True global error maps for SMAP, SMOS, and ASCAT soil moisture data based on machine learning and triple collocation analysis

Abstract

Quantifying the accuracy of the satellite-based soil moisture (SM) data is important for a number of key applications, such as: combining satellite-basedSM products for long-term SM analyses, assimilating SM data into land surface models, and providing quality flags to mask bad quality SM data.

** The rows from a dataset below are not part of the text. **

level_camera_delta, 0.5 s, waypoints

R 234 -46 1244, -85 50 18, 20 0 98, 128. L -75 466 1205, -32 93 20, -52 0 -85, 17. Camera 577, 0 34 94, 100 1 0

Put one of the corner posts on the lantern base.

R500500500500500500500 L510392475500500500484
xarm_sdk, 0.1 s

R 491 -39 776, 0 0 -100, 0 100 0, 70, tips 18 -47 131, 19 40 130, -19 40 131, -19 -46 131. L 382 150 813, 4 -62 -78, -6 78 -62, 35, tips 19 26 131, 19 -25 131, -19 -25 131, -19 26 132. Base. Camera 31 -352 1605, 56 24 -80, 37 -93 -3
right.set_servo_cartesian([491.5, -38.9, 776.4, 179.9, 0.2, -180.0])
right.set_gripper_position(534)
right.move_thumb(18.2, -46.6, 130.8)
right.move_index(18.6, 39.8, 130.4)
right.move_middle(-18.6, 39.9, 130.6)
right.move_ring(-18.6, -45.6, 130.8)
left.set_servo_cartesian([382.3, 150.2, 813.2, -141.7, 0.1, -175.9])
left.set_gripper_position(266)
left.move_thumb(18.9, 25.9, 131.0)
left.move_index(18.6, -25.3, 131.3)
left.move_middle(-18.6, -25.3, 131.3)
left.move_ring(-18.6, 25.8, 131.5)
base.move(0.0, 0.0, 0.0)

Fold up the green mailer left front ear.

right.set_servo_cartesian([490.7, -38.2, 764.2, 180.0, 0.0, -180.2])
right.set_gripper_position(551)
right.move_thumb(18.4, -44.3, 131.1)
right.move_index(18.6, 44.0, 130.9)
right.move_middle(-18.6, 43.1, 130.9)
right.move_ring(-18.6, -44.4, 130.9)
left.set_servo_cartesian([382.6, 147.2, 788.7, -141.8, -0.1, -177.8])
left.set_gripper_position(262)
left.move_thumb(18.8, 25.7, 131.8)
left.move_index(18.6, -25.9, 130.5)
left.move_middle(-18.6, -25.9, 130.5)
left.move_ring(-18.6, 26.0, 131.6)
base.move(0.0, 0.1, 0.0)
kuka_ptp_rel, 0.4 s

A range of statistical methods have been proposed to estimate error statistics for large-scale SM datasets including the: instrumental variable (IV) method, triple collocation analysis (TCA), and quadruple collocation analysis (QCDA). While requiring only two input products, the IV method also imposes an additional assumption that one input product possesses serially uncorrelated errors -thus limiting its scope compared to TC. Likewise, QCDA requires four independent SM data products that are difficult to obtain and may not always be available for analysis. Nonetheless, TCA-based methods still cannot provide truly global error maps for satellite SM products due to the limited number of independent SM products and difficulties with baseline TCA assumptions. Moreover, temporal sampling requirements for TCA are often impractical because of low SM retrieval skill in forested and arid areas - as well as in regions prone to radio frequency interference.Here, we seek to fill significant spatial gaps in TCA results using machine learning (ML) and therefore provide spatially complete error maps for the satellite-based SM data products derived from the Soil Moisture Active Passive (SMAP), Soil Moisture and Ocean Salinity (SMOS), and Advanced Scatterometer (ASCAT) systems. Furthermore, we use SHapley Additive exPlanations (SHAP) values, a model-agnostic technique for interpreting ML models, to examine the impact of various environmental conditions on the quality of satellite-based SM retrievals.Globally, and across all three products, 72.0% of missing error information in a TCA-based analysis, due to either the lack of valid data or the inability of TCA to provide reliable results, can be reconstructed from the ensemble prediction mean of the ML models. Overall, we found that 22.7% (a.m.) and 34.2% (p.m.) of the Earth'sSM dynamics (between 60 degrees S to 60 degrees N) have not been investigated properly across all three satellite missions.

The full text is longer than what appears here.